Regular executable files. The files you execute can be either ELF executable of shared object files [5]

And with that we have derived the familiar landscape of binaries in linux!

Afterword

Hopefully this blog post made you appreciate the engineering of binary formats and linking a little bit more. I hope it also gave you the bigger picture that will help you read any ELF, ABI, linker or low level manuals you read in the future. Thank you for reading!!

Notes

[1] The notion of relocatability used thoughout this post is akin to position-independence used in different contexts.

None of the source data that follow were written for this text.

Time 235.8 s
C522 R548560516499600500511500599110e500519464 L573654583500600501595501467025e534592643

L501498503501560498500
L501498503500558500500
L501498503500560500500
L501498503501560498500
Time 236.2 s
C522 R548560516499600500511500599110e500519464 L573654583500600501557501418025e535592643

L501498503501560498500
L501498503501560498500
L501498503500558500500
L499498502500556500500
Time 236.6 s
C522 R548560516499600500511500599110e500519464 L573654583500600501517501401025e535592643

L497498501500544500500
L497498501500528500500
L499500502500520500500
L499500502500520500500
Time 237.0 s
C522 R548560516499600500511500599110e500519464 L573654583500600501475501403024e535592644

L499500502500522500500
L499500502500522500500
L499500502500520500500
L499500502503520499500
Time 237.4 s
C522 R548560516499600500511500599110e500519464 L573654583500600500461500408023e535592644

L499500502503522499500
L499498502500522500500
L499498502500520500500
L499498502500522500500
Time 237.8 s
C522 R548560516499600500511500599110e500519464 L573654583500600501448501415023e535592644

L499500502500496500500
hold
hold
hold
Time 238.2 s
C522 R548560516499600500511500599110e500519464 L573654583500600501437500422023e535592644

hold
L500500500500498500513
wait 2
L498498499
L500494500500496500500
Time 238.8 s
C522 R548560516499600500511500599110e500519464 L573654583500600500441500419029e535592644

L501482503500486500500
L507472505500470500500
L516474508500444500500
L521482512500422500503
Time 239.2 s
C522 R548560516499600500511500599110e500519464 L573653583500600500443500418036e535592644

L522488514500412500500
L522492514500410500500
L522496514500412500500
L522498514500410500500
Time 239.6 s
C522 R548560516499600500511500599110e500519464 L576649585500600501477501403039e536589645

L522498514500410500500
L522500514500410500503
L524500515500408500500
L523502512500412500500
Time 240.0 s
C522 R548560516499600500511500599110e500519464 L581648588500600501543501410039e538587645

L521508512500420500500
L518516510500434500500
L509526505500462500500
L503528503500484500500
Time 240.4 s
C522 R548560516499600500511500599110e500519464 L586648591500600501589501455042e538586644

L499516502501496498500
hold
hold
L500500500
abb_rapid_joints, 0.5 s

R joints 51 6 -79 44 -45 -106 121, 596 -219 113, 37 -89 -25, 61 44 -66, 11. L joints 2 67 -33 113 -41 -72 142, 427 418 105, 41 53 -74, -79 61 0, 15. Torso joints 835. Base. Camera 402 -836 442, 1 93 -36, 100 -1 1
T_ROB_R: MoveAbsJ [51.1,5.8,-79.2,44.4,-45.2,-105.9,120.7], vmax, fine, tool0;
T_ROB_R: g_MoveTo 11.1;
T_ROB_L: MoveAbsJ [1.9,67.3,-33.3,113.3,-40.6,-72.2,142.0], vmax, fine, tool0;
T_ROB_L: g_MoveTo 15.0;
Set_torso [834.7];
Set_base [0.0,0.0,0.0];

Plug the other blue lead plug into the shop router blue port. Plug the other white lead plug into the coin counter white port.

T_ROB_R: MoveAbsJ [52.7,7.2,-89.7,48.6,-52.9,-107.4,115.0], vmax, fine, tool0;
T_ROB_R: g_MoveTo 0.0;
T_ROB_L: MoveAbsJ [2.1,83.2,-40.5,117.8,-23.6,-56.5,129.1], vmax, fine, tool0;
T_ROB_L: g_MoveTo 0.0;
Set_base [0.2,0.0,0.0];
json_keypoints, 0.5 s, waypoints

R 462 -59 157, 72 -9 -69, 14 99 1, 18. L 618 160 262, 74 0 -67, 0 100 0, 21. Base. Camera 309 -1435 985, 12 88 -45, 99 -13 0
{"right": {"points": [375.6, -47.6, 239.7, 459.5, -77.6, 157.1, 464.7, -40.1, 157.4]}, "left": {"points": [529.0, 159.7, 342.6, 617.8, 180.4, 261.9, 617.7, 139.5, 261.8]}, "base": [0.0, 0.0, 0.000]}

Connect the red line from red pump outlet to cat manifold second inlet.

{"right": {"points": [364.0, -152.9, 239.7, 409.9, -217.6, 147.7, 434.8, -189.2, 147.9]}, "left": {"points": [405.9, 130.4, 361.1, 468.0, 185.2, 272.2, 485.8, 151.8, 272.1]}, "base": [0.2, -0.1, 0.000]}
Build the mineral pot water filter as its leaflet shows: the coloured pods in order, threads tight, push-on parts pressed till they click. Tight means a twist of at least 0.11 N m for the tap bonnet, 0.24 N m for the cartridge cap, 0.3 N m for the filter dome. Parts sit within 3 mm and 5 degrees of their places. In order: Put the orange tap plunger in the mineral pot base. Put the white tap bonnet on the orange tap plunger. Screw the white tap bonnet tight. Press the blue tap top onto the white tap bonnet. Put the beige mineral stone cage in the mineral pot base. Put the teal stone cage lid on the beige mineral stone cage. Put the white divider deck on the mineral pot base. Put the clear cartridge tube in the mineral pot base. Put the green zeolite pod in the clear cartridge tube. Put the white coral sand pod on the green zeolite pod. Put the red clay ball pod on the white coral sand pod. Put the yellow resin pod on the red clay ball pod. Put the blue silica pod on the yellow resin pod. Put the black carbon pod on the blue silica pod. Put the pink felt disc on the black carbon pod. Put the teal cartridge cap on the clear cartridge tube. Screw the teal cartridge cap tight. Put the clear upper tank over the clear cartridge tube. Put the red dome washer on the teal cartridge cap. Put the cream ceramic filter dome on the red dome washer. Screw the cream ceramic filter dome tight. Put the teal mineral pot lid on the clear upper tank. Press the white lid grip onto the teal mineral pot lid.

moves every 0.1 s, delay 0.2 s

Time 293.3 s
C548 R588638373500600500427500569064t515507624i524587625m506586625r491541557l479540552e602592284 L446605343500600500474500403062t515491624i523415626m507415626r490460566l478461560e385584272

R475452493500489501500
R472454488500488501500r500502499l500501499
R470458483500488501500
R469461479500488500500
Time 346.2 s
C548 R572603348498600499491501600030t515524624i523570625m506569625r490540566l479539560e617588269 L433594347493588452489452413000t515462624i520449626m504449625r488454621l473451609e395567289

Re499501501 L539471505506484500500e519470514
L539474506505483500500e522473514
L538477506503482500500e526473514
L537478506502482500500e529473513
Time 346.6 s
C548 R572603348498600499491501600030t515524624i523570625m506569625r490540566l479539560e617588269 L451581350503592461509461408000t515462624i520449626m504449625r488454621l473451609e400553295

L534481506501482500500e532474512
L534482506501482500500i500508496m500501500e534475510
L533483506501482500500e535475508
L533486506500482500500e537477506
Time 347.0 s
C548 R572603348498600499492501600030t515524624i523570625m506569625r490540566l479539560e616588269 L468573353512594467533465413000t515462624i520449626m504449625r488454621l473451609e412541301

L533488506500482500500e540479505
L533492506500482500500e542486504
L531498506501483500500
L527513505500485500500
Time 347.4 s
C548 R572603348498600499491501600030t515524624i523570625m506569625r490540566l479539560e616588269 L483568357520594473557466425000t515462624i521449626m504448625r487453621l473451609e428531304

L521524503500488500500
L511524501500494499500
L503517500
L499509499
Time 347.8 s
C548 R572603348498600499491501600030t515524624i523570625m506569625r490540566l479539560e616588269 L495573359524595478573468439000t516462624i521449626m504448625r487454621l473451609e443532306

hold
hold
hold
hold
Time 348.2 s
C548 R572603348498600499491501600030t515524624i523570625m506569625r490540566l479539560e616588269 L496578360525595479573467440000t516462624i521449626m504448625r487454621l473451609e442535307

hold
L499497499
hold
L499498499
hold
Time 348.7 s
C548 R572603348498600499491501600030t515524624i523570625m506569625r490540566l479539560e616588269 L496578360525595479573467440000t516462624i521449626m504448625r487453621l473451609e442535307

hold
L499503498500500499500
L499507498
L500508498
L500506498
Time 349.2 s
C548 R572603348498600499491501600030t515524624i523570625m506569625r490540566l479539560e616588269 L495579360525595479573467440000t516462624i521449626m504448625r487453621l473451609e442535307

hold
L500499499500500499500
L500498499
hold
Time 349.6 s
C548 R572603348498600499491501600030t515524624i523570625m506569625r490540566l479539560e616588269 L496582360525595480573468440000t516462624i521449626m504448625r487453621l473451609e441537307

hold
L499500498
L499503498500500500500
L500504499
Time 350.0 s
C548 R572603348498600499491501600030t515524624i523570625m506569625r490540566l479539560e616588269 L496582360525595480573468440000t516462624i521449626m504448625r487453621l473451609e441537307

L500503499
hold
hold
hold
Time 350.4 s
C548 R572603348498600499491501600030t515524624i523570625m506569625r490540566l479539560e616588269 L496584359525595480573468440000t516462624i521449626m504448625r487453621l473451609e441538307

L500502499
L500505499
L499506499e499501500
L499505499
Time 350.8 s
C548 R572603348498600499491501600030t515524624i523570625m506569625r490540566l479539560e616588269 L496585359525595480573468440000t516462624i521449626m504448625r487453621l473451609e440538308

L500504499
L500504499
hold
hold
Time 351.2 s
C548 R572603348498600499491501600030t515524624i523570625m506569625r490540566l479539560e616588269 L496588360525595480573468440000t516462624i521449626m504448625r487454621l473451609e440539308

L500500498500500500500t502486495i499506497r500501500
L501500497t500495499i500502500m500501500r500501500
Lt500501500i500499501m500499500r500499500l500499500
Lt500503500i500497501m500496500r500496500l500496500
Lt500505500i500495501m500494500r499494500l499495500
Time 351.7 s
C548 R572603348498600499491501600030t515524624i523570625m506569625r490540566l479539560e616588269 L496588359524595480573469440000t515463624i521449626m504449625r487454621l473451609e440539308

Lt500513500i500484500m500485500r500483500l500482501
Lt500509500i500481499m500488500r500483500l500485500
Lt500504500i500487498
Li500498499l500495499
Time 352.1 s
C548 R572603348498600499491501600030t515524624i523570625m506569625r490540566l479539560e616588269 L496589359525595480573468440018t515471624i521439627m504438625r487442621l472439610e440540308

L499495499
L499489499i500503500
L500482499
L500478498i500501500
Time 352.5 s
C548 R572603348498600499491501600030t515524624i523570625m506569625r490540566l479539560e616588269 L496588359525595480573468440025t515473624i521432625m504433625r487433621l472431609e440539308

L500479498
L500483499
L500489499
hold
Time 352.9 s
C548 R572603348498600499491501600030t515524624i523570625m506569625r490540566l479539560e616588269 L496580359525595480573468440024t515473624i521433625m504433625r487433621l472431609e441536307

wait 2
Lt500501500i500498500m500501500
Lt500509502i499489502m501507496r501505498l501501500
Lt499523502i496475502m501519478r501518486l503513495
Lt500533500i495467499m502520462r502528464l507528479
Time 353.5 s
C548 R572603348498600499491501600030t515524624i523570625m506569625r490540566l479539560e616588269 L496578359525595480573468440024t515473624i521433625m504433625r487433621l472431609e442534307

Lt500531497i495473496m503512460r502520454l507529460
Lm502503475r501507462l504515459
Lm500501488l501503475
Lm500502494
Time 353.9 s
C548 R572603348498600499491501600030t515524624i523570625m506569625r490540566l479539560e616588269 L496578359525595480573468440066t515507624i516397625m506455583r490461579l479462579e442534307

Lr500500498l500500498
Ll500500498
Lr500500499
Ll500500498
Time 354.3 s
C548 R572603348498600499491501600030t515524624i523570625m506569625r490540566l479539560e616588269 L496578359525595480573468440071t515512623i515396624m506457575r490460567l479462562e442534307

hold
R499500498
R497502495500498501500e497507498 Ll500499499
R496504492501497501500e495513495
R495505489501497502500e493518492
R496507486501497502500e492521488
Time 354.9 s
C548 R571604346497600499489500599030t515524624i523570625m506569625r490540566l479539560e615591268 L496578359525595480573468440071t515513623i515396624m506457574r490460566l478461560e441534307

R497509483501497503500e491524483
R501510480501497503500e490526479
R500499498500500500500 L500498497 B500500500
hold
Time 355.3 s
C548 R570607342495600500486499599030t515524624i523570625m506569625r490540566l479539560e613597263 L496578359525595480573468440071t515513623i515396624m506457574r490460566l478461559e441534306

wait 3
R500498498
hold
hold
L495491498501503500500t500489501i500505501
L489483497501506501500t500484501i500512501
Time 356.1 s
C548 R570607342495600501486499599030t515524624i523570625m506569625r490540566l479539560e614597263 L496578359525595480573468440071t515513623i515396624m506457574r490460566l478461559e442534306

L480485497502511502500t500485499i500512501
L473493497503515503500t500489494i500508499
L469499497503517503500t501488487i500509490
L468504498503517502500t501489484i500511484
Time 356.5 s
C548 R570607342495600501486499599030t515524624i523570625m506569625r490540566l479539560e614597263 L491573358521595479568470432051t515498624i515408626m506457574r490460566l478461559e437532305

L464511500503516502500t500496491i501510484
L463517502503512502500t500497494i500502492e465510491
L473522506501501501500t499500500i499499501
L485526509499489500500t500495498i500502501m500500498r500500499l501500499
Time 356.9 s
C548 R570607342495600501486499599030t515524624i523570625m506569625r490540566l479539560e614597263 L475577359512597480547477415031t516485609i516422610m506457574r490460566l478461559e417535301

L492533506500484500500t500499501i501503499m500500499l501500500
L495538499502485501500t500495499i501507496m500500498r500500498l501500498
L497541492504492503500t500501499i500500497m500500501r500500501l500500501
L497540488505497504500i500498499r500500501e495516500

[2] In reality, using a common address space in real computers is very impractical. Programs intended to be running at the same time as other processes would need to be aware of all regions that are in potential use by every other process so they do not mistakenly interfere with them. In reality, processors incorporate an extra abstraction called address translation, which translates virtual addresses referenced by the program, into some physical address that the operated system chose carefully to avoid any interference. With that convenient abstraction, programs can be all compiled to the same virtual address space with no real overlap.

[3] Steps 1 and 2 are often combined into one in load-memory architectures (e.g. amd64), while they are always distinct steps in load-store architectures (e.g. ARM)

[4] In many cases binary representations can go even simpler than that. Microcontrollers only run a single program so they already know at which memory region the program is going to be loaded to. They also don’t have the operating system abstraction so no one enforces program permissions (the code runs at “ring-0”). In fact those processors usually just use the raw program data as is! objcopy -O binary code.elf finalbin.bin is how the file to be flashed is obtained

[5] In reality, the vast majority of linux executables are ELF shared objects. This is done so that executables can be moved around the address space, as far as I know for security reasons (see Address Space Layout Randomization)